Is it possible to determine if a large set of numbers has been faked?
My thinking is that most people, if asked to choose a number at random, seem to select odd numbers for some reason. Also, I’ve read that most people will underestimate the number of repititions in a random sequence.
Can this information be used to assess a document’s authenticity? Are there other any other clues to look for??
It would depend on the properties of the data set.
Is it large? What are the numbers ‘supposed’ to be? For example, if you ask me to check if the doors on this floor are open (1) or closed (0), the fact that most doors are hydraulically shut, and that the sample size (30 or so doors) and range (0 or 1) is super small, means that I can just sit in my chair and come up with ‘reasonable’ fake data.
If you asked me to simulate 10,000 random numbers between 0 and 1000, then I’m confident my numbers wouldn’t be especially ‘random’.
Yes, if it’s faked badly. For numbers that can be any order of magnitude (i.e. financial records), the firs digit is more likely to be a smaller number - 1?, 1??, 1??, etc are far more common than 9?, 99?, 999?, etc. here is a bit more info on it.
For some types of experiments and surveys, you can calculate the expected variation in results. If the reported data doesn’t comform to expectations, it’s a good reason to suspect some type of fraud or at least a cleaning-up of the data. Mendel’s data on pea plants shows less variation than expected, for example, which indicates some kind of bias (e.g. throwing out data sets which don’t fit the model, or some wishful thinking creeping in when trying to decide whether a particular pea is wrinkled or not).

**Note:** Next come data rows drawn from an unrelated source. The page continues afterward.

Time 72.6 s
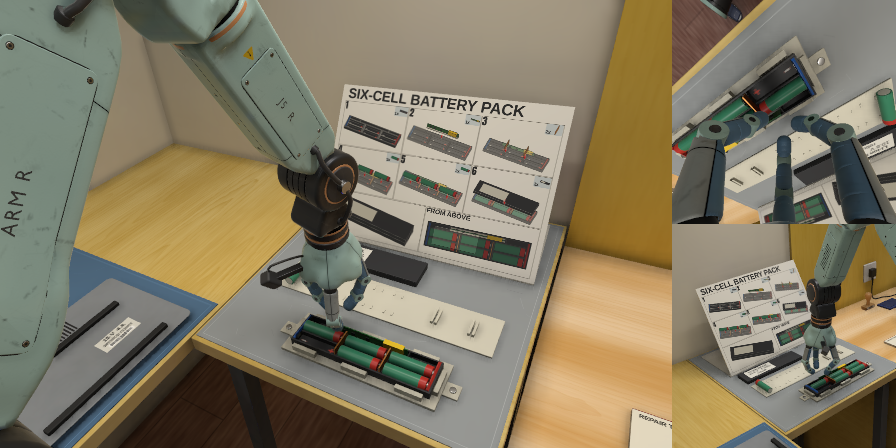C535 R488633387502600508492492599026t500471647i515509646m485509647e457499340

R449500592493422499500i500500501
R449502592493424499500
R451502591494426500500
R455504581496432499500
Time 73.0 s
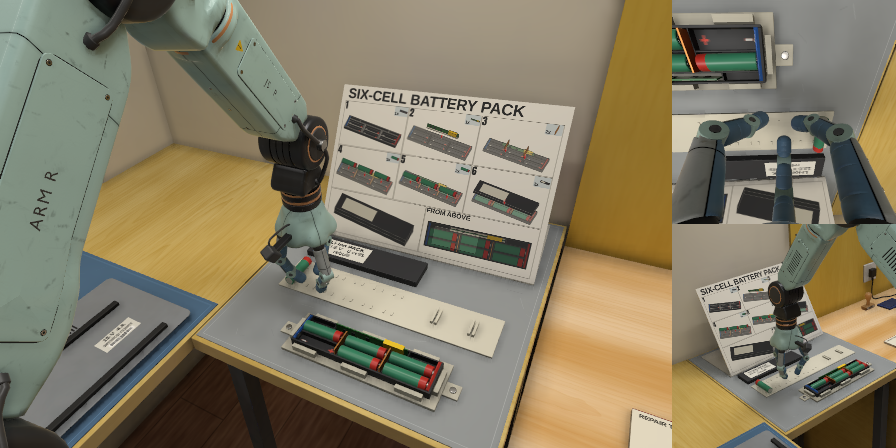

There are other ways. C.E.M. Hansel, in his book ESP and Parapsychology, demonstrated how faked data was found in a series of test results because there was an anomalously high appearance of one number in every fifth position. Lots of statistical methods can be used to detect anomalies. Look in any book on statistics.
I’ve been interested in the Beford Probabilities for ages, but note that it’s only good for the first digit, and it has to be a number that can have any digit as its first number. You wouldn’t use Benford probabilities to determine if a list of refractive indices were faked, for instance, since almost all of them (in the visible) will start with “1”. But you would expect populations of cities or lengths of rivers to have a Benford distribution of the first digit. (The probability of the first digit being n, by the way, is log((n + 1)/n), where we’re using common logs (base 10).
Second, third, fourth etc. digits have 1/10 probability of each of the digits showing up.
I don’t think that this is correct. For the same reason that 1 as the first digit is more common than 2, 11 as the first two digits is more common than 12. 21 is more common than 22, etc. Some math is here.
Yes, the effect decreases as you move to less significant digits, but it never goes away completely. Though for most practical purposes it’s probably too small to be useful after the first few digits.
IIRC, it is now believed that either Mendel or one of his assistant gardeners faked data on his famous pea plant experiments. The data was so close to the expectations of theory that it would have been wildly improbable for him to be able to obtain such good results.
Depending on the data set and the expectation, there are a number of ways fraud could be discovered.